188.8.131.52 Measles inclusion body encephalitis (MIBE)
a rare CNS complication following acute MV infection, has been described in children and adults receiving immunosuppressive drugs and therefore is thought to chiefly affect immunocompromised hosts. The neurologic disease appears 3 to 6 months after the acute MV rash (reviewed in Dhib-Jalbut and Johnson, 1994; Johnson, 1998). As the name suggests, MIBE is characterized by inclusion bodies in both neurons and glia, with accompanying neuronal loss but an overall lack of inflammation (reviewed in Dhib-Jalbut and Johnson, 1994; Johnson, 1998; Norrby and Kristensson, 1997; Rall, 2003). Measles antigen is present in the brain, and virus has been isolated directly from the brains of affected individuals (Johnson, 1998). MIBE differs from SSPE in the absence of elevated serum and cerebrospinal fluid neutralizing antibodies (reviewed in Dhib-Jalbut and Johnson, 1994; Rima and Duprex, 2005). The disease course is relatively short, lasting from days to weeks, causing seizures, motor deficits, and stupor, often leading to coma and death (reviewed in Johnson, 1998).

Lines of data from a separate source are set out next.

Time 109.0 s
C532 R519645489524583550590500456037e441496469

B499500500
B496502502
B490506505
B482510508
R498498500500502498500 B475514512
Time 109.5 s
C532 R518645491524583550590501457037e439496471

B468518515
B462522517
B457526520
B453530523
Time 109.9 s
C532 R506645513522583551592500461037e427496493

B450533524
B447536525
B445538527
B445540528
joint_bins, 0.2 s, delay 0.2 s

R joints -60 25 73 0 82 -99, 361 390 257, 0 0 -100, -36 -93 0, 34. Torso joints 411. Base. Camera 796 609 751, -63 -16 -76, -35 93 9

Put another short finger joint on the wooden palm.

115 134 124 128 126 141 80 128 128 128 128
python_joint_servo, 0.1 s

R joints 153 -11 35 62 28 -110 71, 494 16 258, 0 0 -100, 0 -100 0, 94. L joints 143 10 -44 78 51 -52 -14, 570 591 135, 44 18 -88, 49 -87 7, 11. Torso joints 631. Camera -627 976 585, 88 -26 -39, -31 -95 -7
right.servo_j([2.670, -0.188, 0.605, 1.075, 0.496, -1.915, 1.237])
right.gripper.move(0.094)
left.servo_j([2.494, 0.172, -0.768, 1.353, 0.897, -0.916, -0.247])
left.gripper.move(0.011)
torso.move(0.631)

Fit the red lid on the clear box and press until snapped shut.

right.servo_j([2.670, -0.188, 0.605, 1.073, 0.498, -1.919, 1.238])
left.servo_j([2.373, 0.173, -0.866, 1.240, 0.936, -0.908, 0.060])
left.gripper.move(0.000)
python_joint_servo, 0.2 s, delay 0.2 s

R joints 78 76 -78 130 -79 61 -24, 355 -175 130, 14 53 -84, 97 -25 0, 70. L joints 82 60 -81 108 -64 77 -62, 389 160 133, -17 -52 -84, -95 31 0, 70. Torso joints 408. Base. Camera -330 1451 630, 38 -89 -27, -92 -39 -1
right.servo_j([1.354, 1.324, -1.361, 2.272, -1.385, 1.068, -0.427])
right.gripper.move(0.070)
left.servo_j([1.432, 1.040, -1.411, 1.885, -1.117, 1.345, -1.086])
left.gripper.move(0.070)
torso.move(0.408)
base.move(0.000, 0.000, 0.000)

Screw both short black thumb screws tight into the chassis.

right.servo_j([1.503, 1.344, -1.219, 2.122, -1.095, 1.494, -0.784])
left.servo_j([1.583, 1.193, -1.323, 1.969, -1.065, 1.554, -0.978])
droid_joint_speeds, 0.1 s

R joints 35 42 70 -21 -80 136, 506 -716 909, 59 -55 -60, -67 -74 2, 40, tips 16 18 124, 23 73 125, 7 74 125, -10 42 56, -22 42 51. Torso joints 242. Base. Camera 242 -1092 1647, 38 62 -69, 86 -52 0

Importantly, despite the fact that only a small percentage of acute MV infections will go on to develop CNS complications, a few studies have detected MV RNA in various organs, including brain, upon autopsy of elderly individuals who died of nonviral and non-CNS causes (Katayama et al., 1998; Katayama et al., 1995). These findings suggest that MV may persist in the brains (and other organs) of healthy individuals, and that the frequency with which MV invades the CNS cannot be determined by summing the occurrence of the above described CNS complications.